Est-ce le narcissisme naturel des avocats qui explique la profusion des classements, des trophées et autres palmarès qui les mettent à l’honneur dans toutes les branches et sous branches du droit, lesquelles peuvent se décliner jusqu’à l’infini ? Sans doute un peu.
Il y en a pour tous : le nombre de champions, ténors du barreau de sa catégorie est juste impressionnant. De nombreux avocats relaient leur distinction – parfois payante – sur les réseaux sociaux. Je ne m’exclue pas du lot, il m’est arrivé de le faire plusieurs fois…
Mais pas seulement.
Une tendance venue d’outre-Atlantique
Le marché de la distinction professionnelle, de plus en plus porteur, favorise une multiplication de classements. A la frontière du journalisme et du publi-rédactionnel, ces palmarès sont d’ailleurs, pour les avocats, un des seuls outils de marketing qu’ils peuvent utiliser sans qu’il leur soit reproché de faire de la publicité. La niche est donc prospère pour une presse à la recherche de revenus.
Des annuaires transnationaux ont compris ce business avant tout le monde. Le volumineux Chambers & Partners , près de 3.000 pages, classe les cabinets européens qui occupe le terrain depuis des décennies. Mieux vaut bien parler anglais pour y figurer en « pole position », «leading firm» ou «leading individual», au risque d’un petit commentaire « Good professional with a colorful character and a Franco French approach ». Il y a aussi le Legal 500, son petit frère, qui comporte une version française un peu moins anglophile.
Les classements de Décideurs et d’Option Droit & Affaires sont plus franco-français. Chacun de ces médias spécialisés se revendique le leader national dans l’observation du monde des avocats. Ils se livrent une bataille sans pitié, jusqu’à se disputer des pigistes pour donner leur vision de la compétition entre confrères du barreau de Paris, mais aussi des barreaux des grandes métropoles françaises qui n’échappent pas à la distinction de stars locales. Ce qui d’ailleurs dénigre un peu leur rang, car ces avocats de province n’ont souvent rien à envier aux avocats parisiens dans leur spécialité.
Les podiums – Best Lawyers , les Trophées du droit, le Palmarès du droit de Paris, et j’en oublie – sont repris par la presse quotidienne qui en fait un marronnier, c’est-à-dire un rendez-vous annuel, au même titre que le classement des grandes écoles.

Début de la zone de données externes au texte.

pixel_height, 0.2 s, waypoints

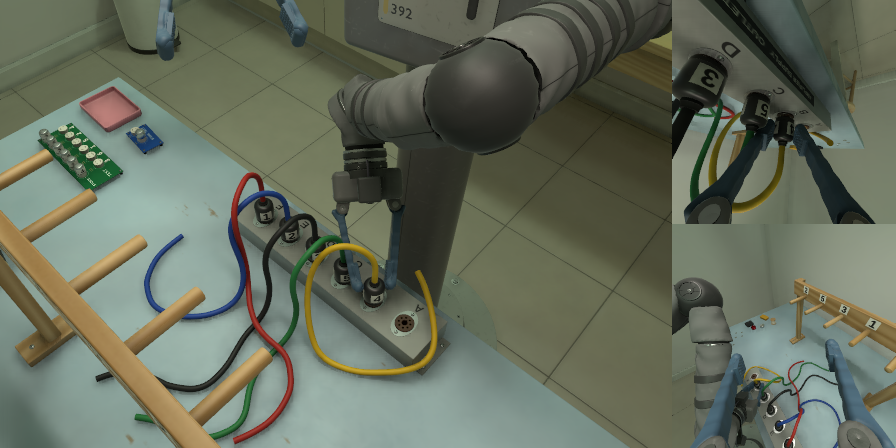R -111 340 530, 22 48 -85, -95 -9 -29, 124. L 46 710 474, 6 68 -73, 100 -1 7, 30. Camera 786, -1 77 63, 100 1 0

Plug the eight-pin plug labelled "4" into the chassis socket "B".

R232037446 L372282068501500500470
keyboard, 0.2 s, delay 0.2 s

Le palmarès GQ des 30 avocats « les plus puissants de France » est, quant à lui, un peu le must. Le magazine people insiste allègrement sur la puissance des personnalités citées. Or, la plupart des avocats de ce classement ont aussi un immense talent…

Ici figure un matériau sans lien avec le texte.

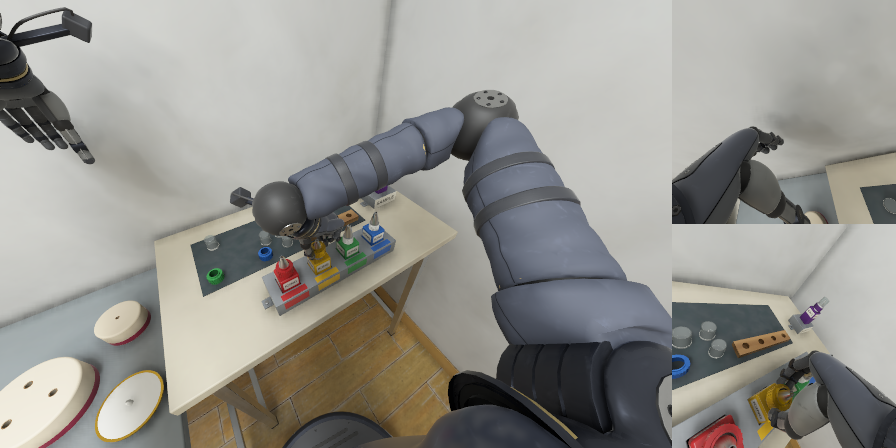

Même l’hebdomadaire Le Point s’y est mis. Pour la seconde fois, une enquête sur « Les meilleurs cabinets d’avocats » vient d’être publiée et la liste des élus s’est allongée pour ne pas faire de jaloux. Et, comme pour le Guide Michelin, chacun a des étoiles. Le palmarès des cabinets d’avocats « les plus recommandés en France » comprend plus de trente spécialités allant du droit du travail jusqu’au droit pénal des affaires , en passant par le droit immobilier. Surtout, si vous n’êtes pas un familier du droit, ne vous trompez pas de spécialité au risque de confondre la star de ce dont vous avez besoin avec celle qui fait autre chose….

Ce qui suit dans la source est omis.